On our way through town once we even saw a house full of cows--we never got the story on that one, but I'm assuming it was a house still under construction?

Though I will not include a picture of the outhouse latrine, which was sufficient for the job but not pleasant to one used to modern luxury, I thought it might be interesting to show the bathing and laundry area, which had the only concrete floors in the house. The two buckets on the floor are our shower, one for me, and one for Kate:

This 5-day visit to El Jocote was mostly for our introduction to the people and the lifestyle, though we did spend some time reading up on the watershed protection project that we will be doing, and we spent a lot of time meeting people and having some fun. There was a constant crowd of curious kids around us when we'd walk through town. Not that we were the first gringos they'd ever seen, but I think we were still a novelty and also something new and exciting for them in their very small town. The kids were patient with us and showed us around a little. They showed us the solar-powered well, the first major project completed by AsoFenix in El Jocote.

The town now has running water, but still a slew of related environmental issues such as improper latrines leaching and even eroding into the river, a lack of resources for washing hands properly, and general environmental problems from deforestation, the resulting erosion, and farmland runoff that contains herbicides and insecticides (one modern convenience they do seem to have an abundance of). We're working with AsoFenix to start education and get some money to fix some of these problems. We're just a small part of it, as the whole watershed protection plan will take longer than the six months we have here, but we hope to be of help, or at least to be good role models for the people who are so curious about us and so friendly to us in so many ways. We'll probably talk more about the amazing hospitality we've experienced here in further posts, so lets end with a funny story about our ride back to Managua.

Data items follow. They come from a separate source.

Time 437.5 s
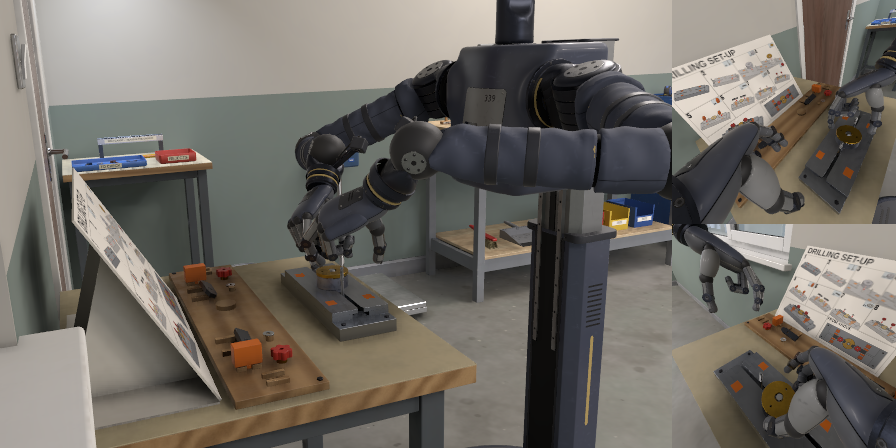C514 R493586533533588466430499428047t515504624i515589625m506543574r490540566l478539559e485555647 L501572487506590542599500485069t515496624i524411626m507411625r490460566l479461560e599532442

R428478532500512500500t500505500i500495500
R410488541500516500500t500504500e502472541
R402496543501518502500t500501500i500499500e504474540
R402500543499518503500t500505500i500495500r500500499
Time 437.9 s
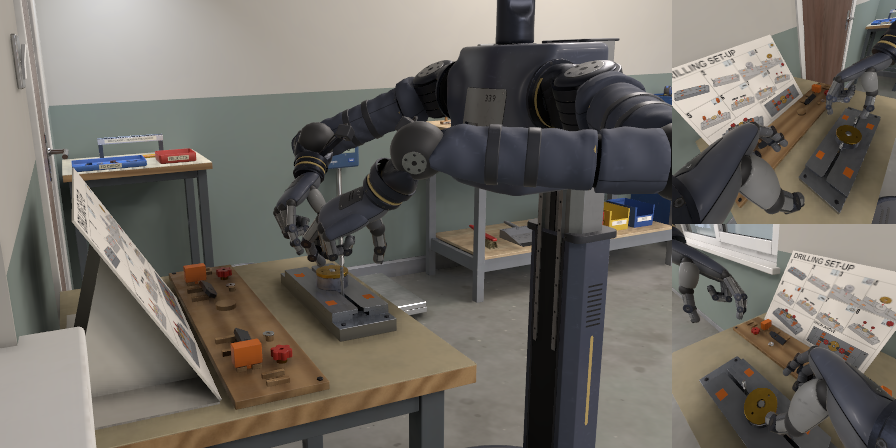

The "easier" bus that runs daily from El Espino, about a 2 mile walk from El Jocote, broke down. We went instead to Bramadero, about the same distance, but with an even earlier bus and a steeper climb to get there, so we left at 4am and climbed a rocky path over hills and through muddy streambeds with headlamps on and Orion and the Southern Cross overhead. Due to the breakdown, the Bramadero bus was at double capacity, with people hanging off the back of the bus and packed standing-room-only inside (which we are very used to by now). When we hit a steep hill, the bus started burning its clutch, not used to the extra capacity. All the able adults got off the bus and walked up the hill to lighten the load. At the top of the hill, we all jumped back on the bus and made our merry way to the next big town, Teostepe. Again, I didn't get a good picture of this incident, but I'm including a blurry one as a good memory of a successful trip home.

Did I mention that all the buses here in Nicaragua are retired Bluebird buses from the USA? You know, the classic yellow school bus, decked out with some flaming colors on the outside and lots of Jesus trinkets and stickers inside to keep you safe, all mixed with the occasional busty-lady trucker bobbles. We don't have a good picture yet, but we're working on it. It's fun to see the buses in their reincarnation, all of them beyond their OSHA-approved lifetime, all of them chugging through dirt trails in conditions never imagined by the Bluebird engineers, all of them blatantly ignoring the "capacity: 40 students" sign over the broken door. It's a lesson on recycling, and it's an efficient way to get us around on a tight budget.


Jeff and Kate


  1. What a delicious story. I love this medium allowing your stories and photos. It is perfect for this kind of situation, and luckily you are both good photographers and good writers. Keep posting!

  2. Hi Kate and Jeff -

    I love your blog and read it every entry. It's so great to read about your adventures, and to learn about the customs and conditions in Nicaragua! Keep them coming please!